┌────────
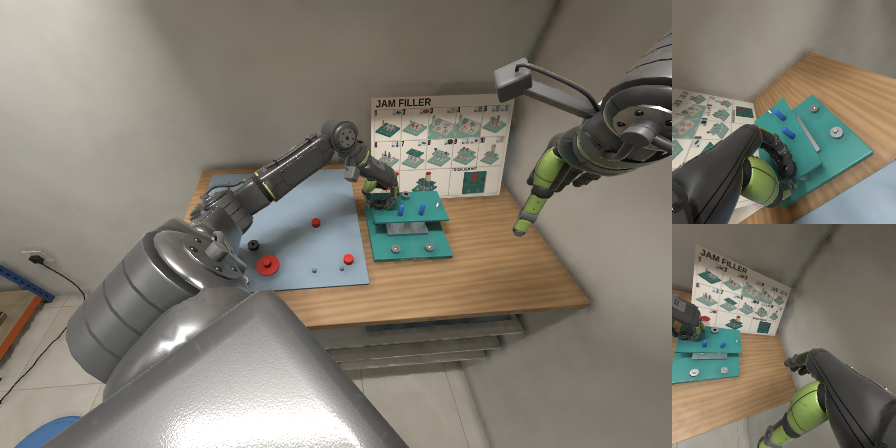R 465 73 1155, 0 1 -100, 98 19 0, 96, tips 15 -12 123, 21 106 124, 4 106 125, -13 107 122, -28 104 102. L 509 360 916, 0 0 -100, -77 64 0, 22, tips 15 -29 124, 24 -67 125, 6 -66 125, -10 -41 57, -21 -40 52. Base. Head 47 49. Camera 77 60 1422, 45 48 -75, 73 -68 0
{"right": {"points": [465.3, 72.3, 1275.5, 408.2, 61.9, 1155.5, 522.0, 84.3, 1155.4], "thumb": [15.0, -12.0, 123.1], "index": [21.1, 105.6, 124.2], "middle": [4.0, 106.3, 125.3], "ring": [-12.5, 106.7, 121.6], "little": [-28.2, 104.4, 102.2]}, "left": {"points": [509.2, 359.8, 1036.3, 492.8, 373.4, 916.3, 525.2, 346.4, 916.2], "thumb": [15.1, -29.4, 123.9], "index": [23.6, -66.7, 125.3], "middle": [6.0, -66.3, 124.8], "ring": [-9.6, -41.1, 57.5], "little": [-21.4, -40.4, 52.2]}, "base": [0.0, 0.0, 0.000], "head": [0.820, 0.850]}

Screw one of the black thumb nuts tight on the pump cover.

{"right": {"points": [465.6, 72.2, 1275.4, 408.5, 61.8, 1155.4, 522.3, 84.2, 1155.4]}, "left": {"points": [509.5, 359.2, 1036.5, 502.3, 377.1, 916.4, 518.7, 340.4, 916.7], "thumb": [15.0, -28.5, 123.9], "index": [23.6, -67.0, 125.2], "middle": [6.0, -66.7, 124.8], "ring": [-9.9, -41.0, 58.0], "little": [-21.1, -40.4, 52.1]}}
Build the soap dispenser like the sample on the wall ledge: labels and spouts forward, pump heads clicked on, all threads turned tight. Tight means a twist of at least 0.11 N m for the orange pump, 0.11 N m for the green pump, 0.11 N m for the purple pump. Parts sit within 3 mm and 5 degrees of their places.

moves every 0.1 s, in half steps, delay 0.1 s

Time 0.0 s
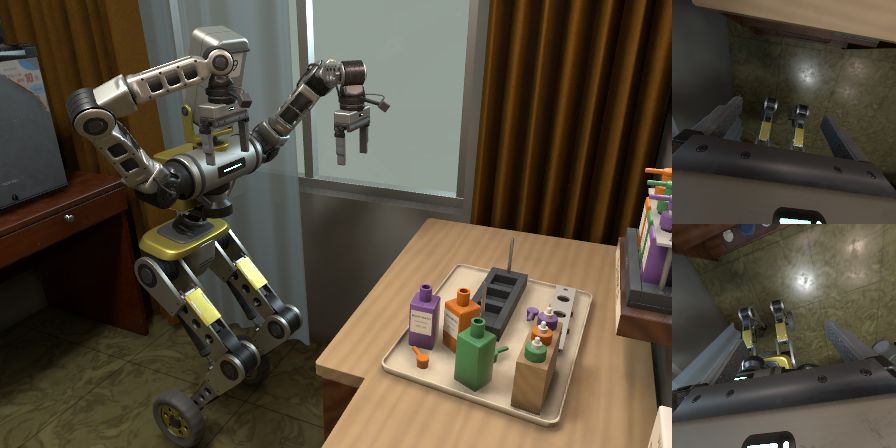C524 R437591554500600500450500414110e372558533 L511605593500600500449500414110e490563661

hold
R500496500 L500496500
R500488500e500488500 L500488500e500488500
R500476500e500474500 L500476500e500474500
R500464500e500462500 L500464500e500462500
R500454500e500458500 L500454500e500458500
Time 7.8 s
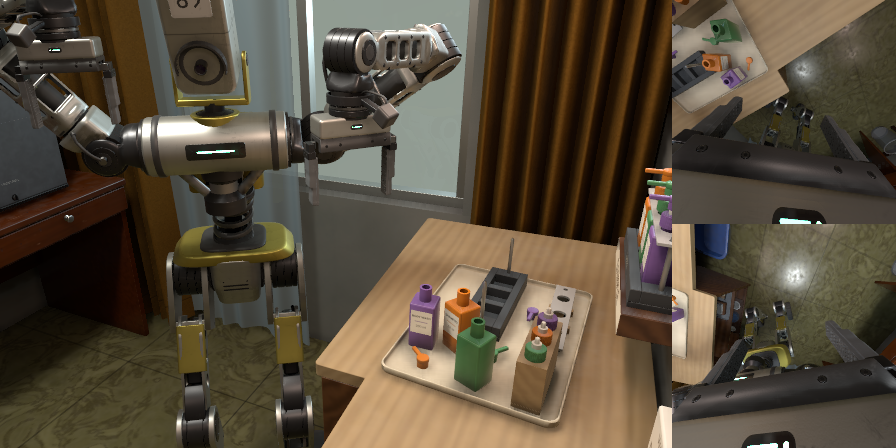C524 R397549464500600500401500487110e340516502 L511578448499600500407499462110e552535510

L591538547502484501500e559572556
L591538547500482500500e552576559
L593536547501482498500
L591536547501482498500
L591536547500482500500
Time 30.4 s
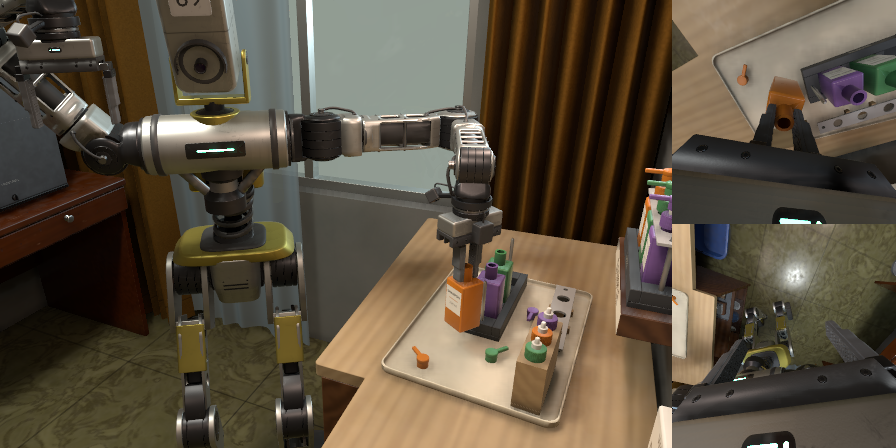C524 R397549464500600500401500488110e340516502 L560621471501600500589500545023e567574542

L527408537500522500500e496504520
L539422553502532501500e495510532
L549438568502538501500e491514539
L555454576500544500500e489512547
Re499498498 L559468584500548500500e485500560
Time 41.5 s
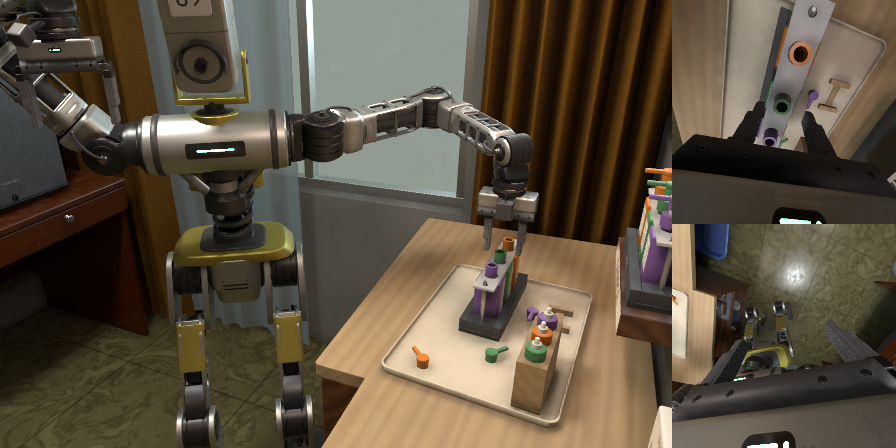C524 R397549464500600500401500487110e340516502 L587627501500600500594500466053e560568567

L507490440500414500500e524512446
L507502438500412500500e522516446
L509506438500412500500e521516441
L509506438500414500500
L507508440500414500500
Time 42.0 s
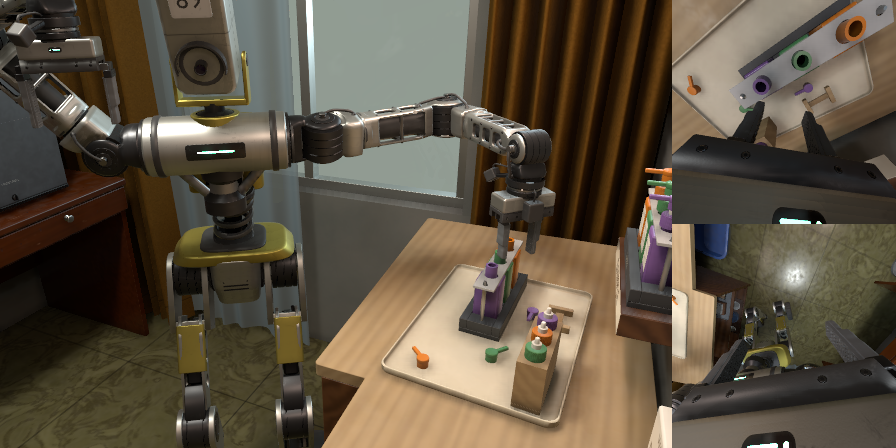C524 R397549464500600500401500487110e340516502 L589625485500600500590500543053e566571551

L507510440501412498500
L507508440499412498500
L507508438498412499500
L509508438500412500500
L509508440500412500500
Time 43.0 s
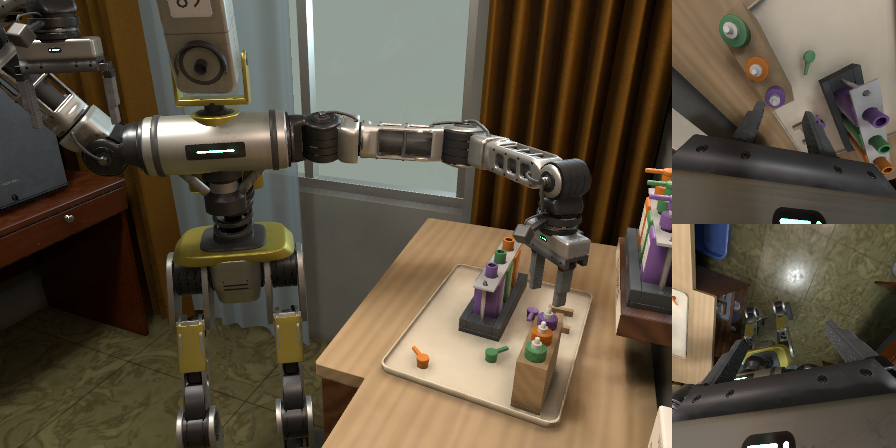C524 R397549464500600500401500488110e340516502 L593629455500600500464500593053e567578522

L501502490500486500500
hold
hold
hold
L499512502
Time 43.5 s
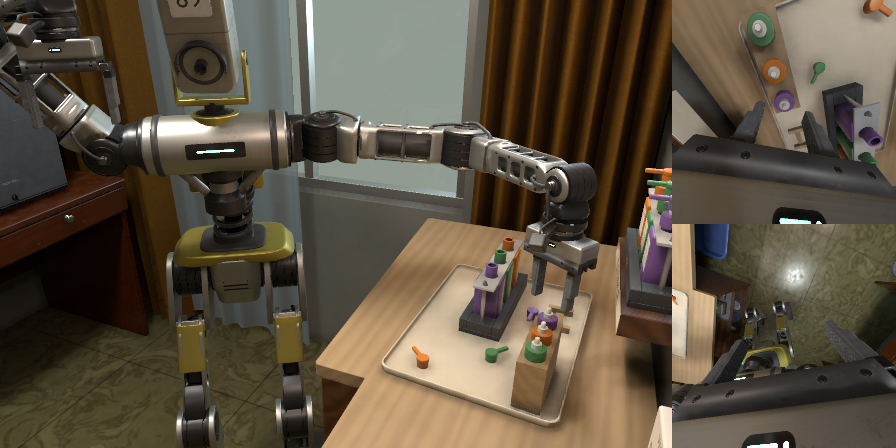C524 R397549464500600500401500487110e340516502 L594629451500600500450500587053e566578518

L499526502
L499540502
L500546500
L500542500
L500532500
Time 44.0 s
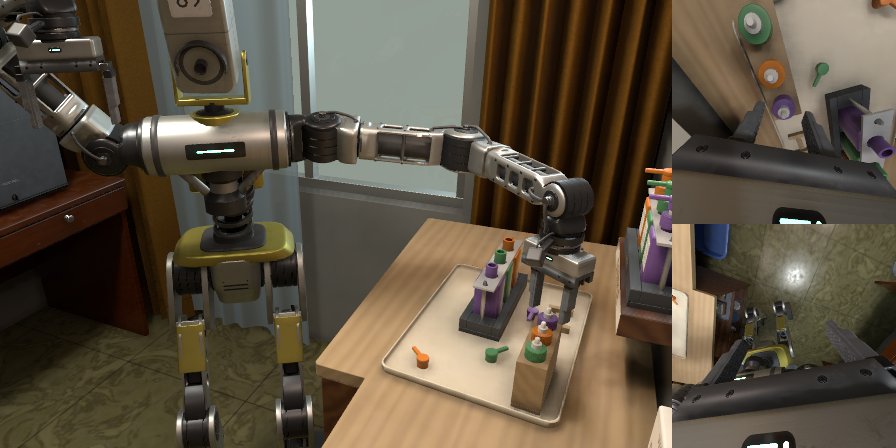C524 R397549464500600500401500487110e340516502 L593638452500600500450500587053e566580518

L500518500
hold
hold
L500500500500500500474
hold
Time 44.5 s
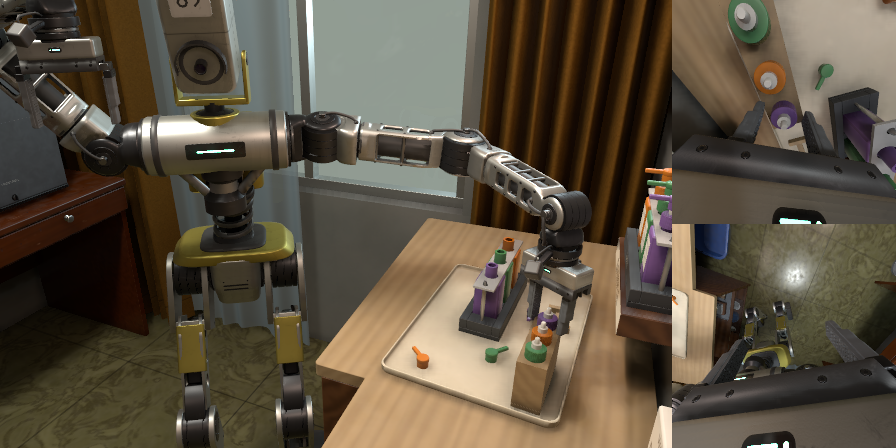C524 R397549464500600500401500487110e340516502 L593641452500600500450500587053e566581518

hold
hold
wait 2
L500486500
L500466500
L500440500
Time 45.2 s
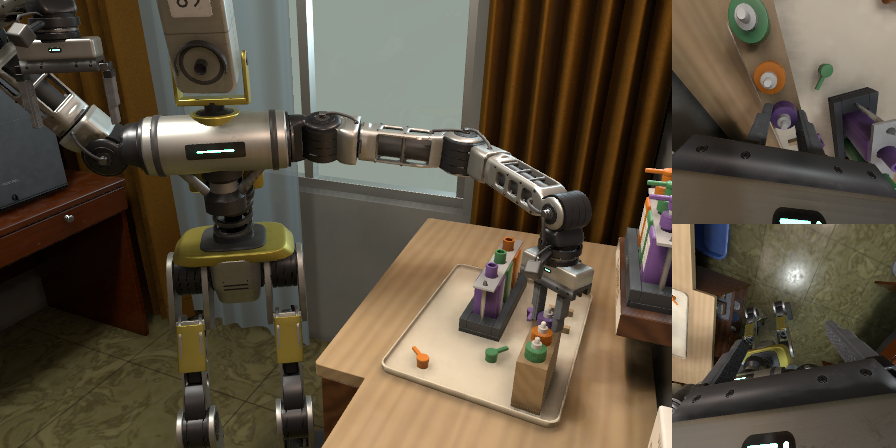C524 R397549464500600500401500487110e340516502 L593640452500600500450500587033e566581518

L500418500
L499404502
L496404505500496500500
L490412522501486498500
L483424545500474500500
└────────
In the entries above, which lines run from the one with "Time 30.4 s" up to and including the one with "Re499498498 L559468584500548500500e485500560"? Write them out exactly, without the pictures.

Time 30.4 s
C524 R397549464500600500401500488110e340516502 L560621471501600500589500545023e567574542

L527408537500522500500e496504520
L539422553502532501500e495510532
L549438568502538501500e491514539
L555454576500544500500e489512547
Re499498498 L559468584500548500500e485500560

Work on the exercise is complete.